我說:“我不管你到底是怎麽樣,但是,就算是說破天,我們之間至少曾經也算是經曆過生死。這是不是情誼緣分自己心裏有數。總之,我勸你立刻收手,千萬不要步入犯罪深淵,到時候,想要再回頭,就真的太晚了。”
胡青國沒有搭理說,自言自語說:“失去了那麽多,總該是需要討回一點利息,你算一個,你也算一個,你你你還有你,你們統統算一個。”
“光頭,這娘們長得水靈不?”
光頭嘿嘿一笑說:“就是這臉腫成個豬頭,身材還不錯。”
胡青國說:“傻~逼,在這個娘們打聽我的同時,我也找人暗中調查過她所有的一切一切。據我所知,這娘們目前就交過一個男朋友,而且,還是在大學時期,他們之間到底有沒有上過床,這我也不得而知。但是,你想啊,這上完學再步入工作這麽幾年時間,這娘們都是一個人單過,這滋味怕是令人骨頭都會酥啊。”
光頭說:“小胡爺,那你能不能便宜賞給我,等我把她給辦了,到時候,親手結果了她。”
胡青國想了想說:“她這種算得上是饑~渴難耐,怕是你一個人對付不了她啊。來來來,你們兩個也湊個份子,就在這裏,讓我們享受享受現場直播。”
“多謝小胡爺。”
兩人將倉庫大門一關,立刻朝著光頭圍攏了過來,他們三人想要對鄭捷做什麽勾當,已經在他們淫~蕩的笑容中看了個清清白白。

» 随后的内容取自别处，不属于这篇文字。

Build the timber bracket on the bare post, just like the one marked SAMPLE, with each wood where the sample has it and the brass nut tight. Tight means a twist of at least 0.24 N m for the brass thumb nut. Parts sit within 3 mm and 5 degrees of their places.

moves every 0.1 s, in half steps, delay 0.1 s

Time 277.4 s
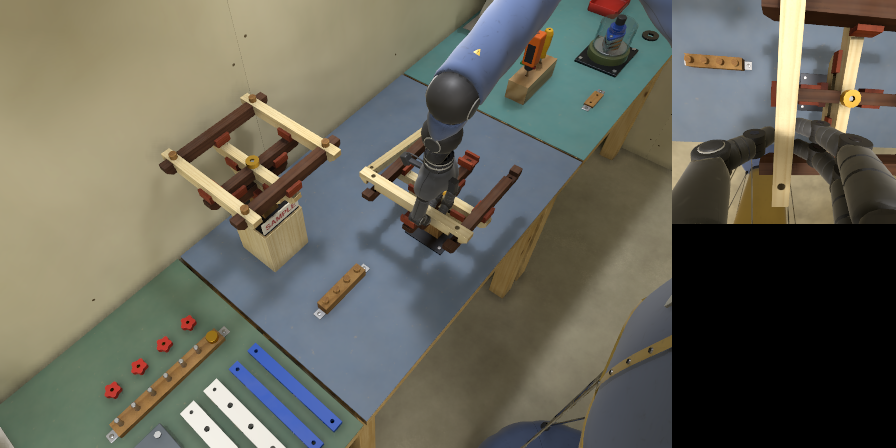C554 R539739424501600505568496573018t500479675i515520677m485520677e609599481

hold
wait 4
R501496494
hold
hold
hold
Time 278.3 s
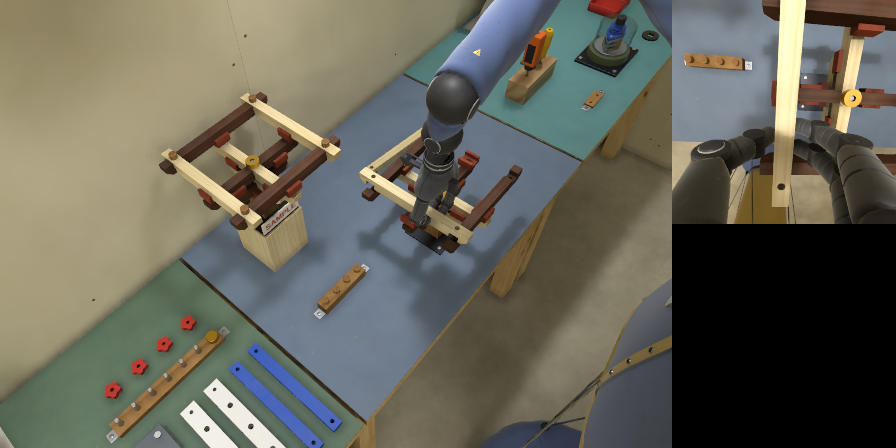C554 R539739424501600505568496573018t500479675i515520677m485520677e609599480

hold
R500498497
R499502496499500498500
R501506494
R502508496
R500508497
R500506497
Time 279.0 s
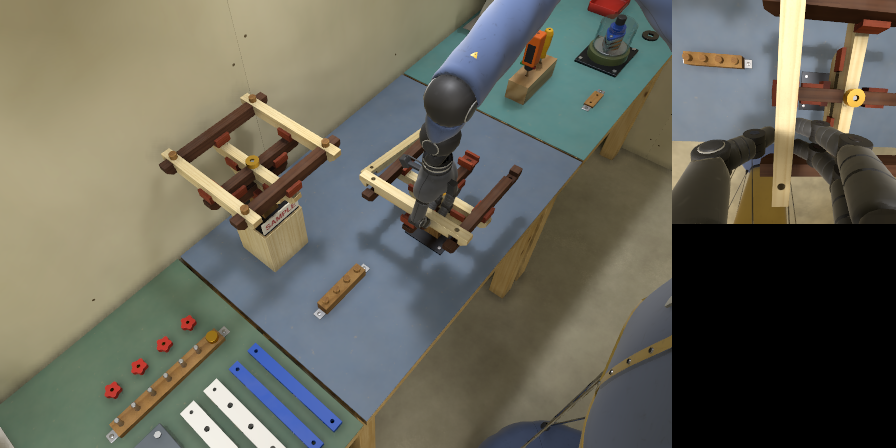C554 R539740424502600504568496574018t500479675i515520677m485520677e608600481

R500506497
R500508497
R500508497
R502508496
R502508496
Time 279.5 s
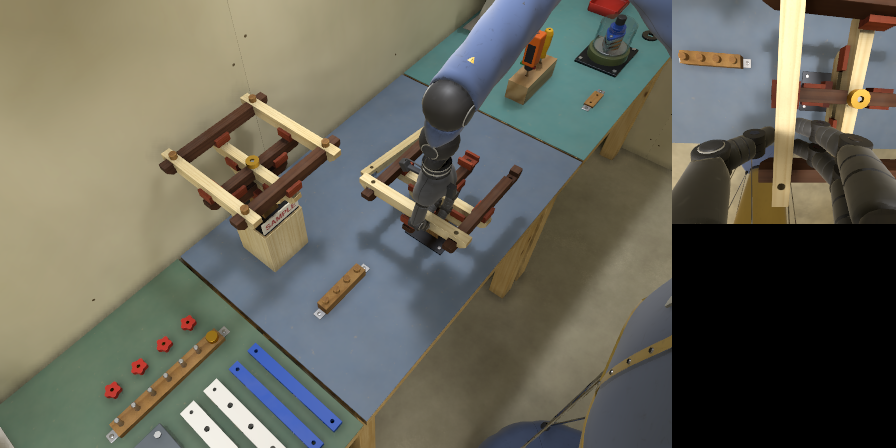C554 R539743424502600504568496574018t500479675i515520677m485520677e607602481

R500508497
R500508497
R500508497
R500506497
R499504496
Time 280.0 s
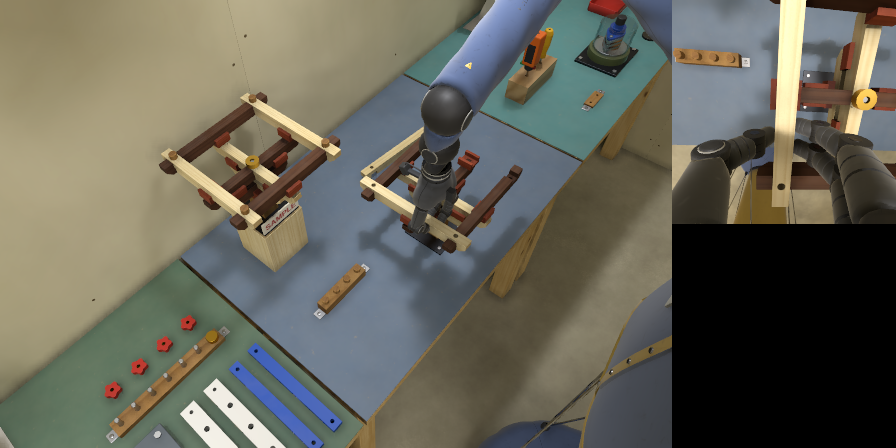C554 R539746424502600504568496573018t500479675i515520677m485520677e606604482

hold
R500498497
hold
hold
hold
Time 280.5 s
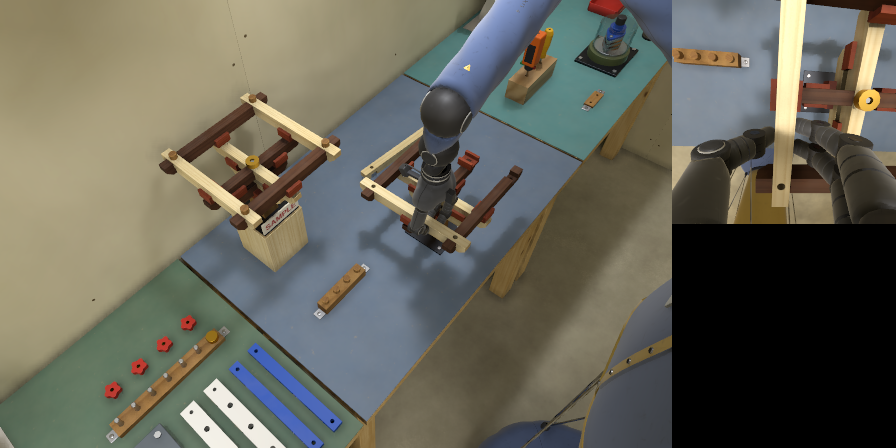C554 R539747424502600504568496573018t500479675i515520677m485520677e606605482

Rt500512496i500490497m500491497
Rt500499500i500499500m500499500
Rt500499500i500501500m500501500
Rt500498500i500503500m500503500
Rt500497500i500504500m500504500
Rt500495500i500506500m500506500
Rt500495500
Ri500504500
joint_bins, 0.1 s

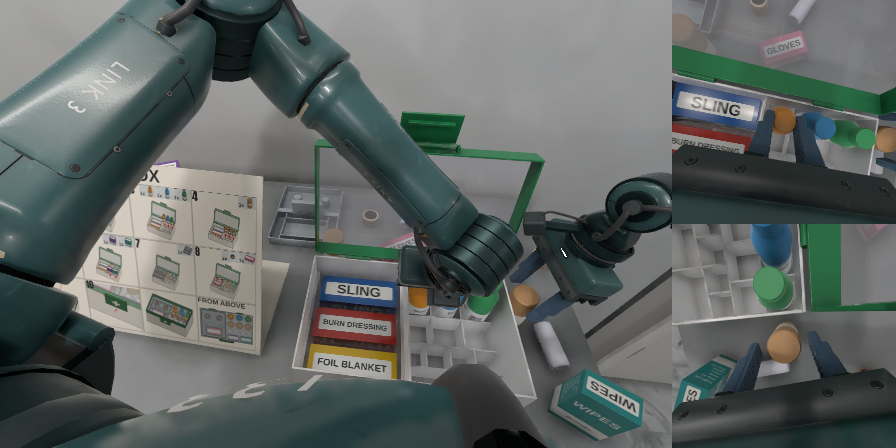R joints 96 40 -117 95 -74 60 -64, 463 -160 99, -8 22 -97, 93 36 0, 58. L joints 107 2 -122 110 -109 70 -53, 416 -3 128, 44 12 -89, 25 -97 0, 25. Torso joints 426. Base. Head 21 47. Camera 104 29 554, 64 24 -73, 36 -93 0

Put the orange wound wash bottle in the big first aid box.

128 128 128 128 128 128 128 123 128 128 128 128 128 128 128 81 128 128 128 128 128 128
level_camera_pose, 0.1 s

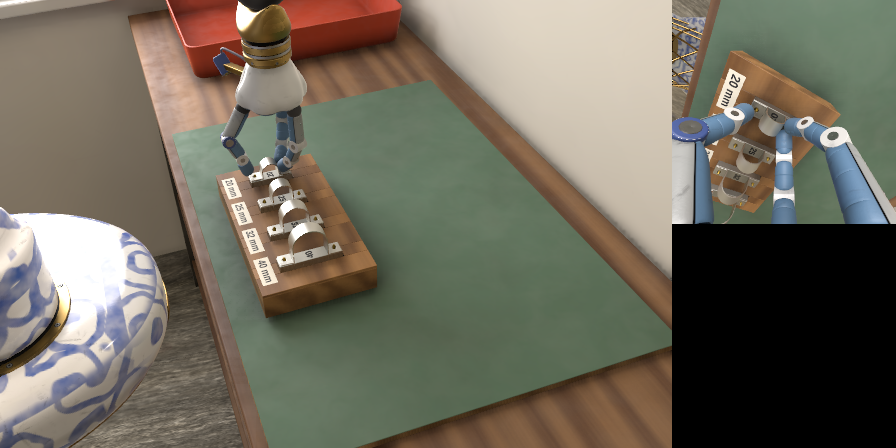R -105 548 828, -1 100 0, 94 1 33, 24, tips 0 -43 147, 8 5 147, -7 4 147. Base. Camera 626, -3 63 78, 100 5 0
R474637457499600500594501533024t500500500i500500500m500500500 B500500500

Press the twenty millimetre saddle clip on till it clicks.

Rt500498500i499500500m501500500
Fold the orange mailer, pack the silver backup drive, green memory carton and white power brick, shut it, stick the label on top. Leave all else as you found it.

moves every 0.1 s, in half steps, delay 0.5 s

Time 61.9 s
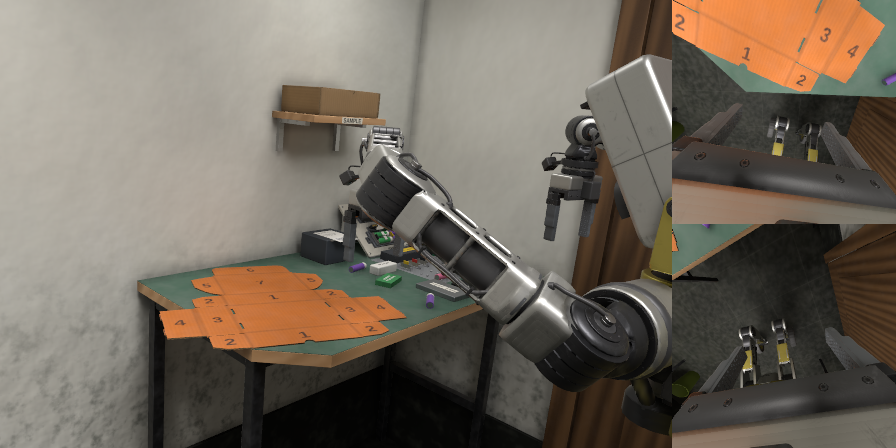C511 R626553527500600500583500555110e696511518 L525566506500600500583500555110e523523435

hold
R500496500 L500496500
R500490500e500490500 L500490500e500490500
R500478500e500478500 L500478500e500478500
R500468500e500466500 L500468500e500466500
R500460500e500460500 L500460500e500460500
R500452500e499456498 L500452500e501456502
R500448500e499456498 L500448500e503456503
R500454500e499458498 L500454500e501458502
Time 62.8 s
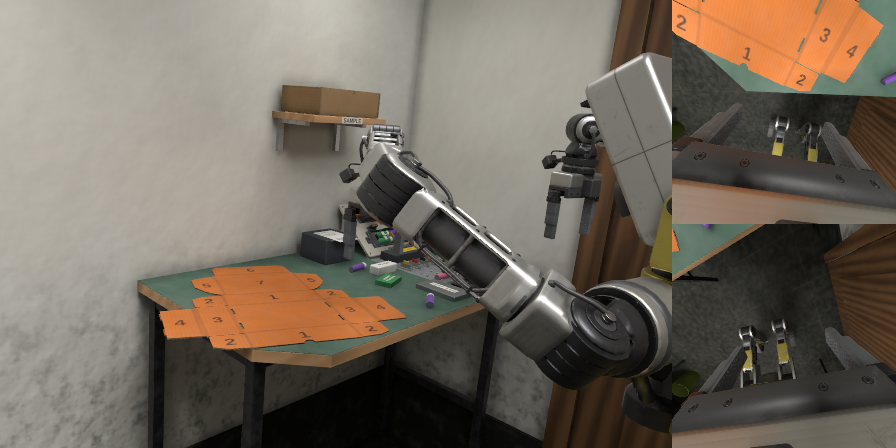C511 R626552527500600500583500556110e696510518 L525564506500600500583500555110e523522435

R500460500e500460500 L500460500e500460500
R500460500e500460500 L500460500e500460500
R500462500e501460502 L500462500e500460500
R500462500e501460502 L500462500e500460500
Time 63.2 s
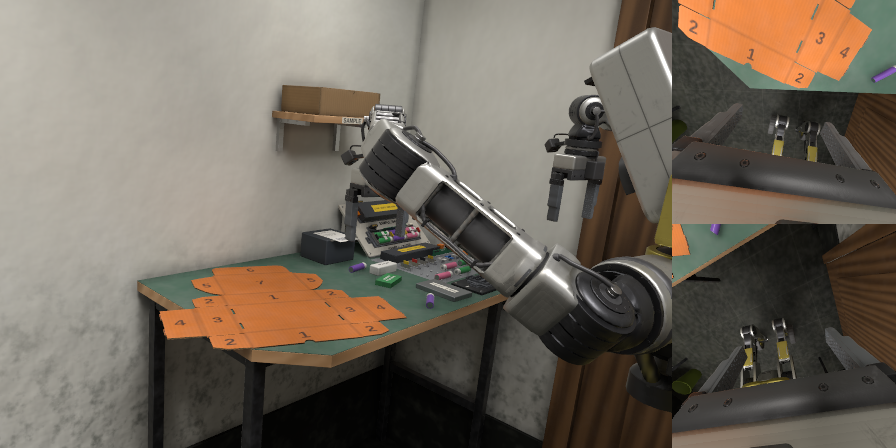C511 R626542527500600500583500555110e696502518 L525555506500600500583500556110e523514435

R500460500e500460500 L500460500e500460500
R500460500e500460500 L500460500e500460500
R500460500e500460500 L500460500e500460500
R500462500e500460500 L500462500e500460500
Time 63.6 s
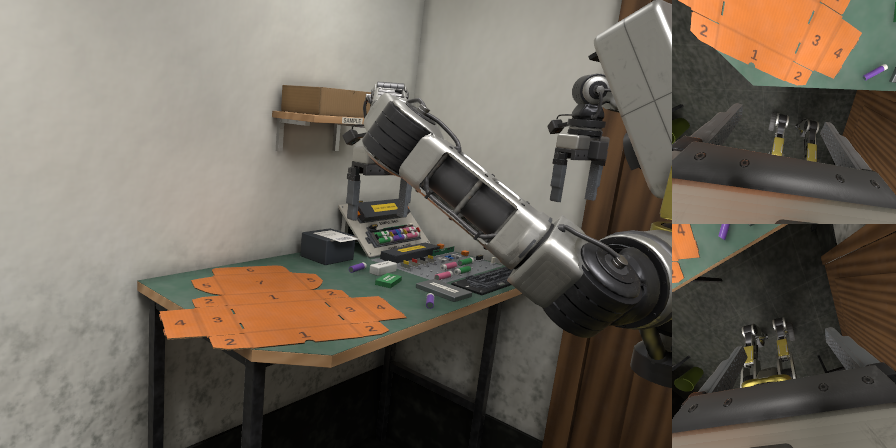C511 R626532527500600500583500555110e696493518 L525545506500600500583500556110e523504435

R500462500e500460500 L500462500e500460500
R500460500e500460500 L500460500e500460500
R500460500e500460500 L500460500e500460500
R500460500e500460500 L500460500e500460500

鄭捷拚命掙紮,在混亂中抬起頭將視線鎖定我們方向。“救我。”
胡青國真的是喪心病狂,完全已經達到了不可救藥的地步。“姓胡的,趕緊讓他們停手。”
胡青國理都沒有理我,視線直勾勾的看著光頭他們激動亢奮的撕扯鄭捷的衣服,這三個大男人合力,三五幾下,鄭捷身上穿著的羽絨服就被撕成布條,到處飄著鵝絨。
江一龍在後向我推了推,通過他眼神,顯然知道,現在就算跪下來求胡青國,他也是絕對不會鬆口、。既然如此,那麽,就隻能硬來。我咬了咬牙,與他眼神動作示意,一個左一個右。便在這時,我們突然疾步跨去,拳頭緊握狠狠的砸在兩個家夥的腰背。
光頭抬頭隻見我倆突然逼來,暫時隻能放下嘴邊這塊美味,想要以一敵二,把我們兩人給撂倒。這家夥身形高大威猛,一看就是個不太容易對付的主。但是,他想要以一敵二,單憑蠻力卻是根本沒有半點勝算,除此之外,我們的身體素質還算過關,哪怕是在角力的情況下,也不會輸上幾分。
兩三個回合的打頭,光頭被我們撂倒在地,我們顧不得補上幾腳,趕緊圍攏過來,替鄭捷解開身上的麻繩。由於她的外套被他們撕扯成了布條,再加上她之前遭受毒打,身上肯定有傷。我旋即將自己的外套脫下,套在了她的身上。
光頭說:“狗日的,真沒有看出來這兩個小家夥還有兩下子。”
“嘿,還真的忘了給你們提,依我對他們的了解,你們三個人合力怕是都很難把他們拿下。不過呢,我現在倒是能夠讓他們乖乖聽話。”胡青國話音剛落,隻聽砰的一聲,將我們的視線都吸引了過去。
胡青國手裏拿著一把黑色手槍,剛才放了一槍,槍口還冒著一絲煙氣。“齊致遠,江一龍,閃到一邊,立刻,馬上。”
胡青國用槍口對準著我們,示意我們按照他所說離開鄭捷。如果我們離開了鄭捷,三個大男人必然又將分食她這隻糕羊。
我說:“胡青國,槍可是不能鬧著玩的,一不小心就會走火。”
胡青國說:“你說得對,搞不好就走了火。那麽,你們可以現在告訴我,是乖乖聽話還是繼續擋在這娘們麵前?”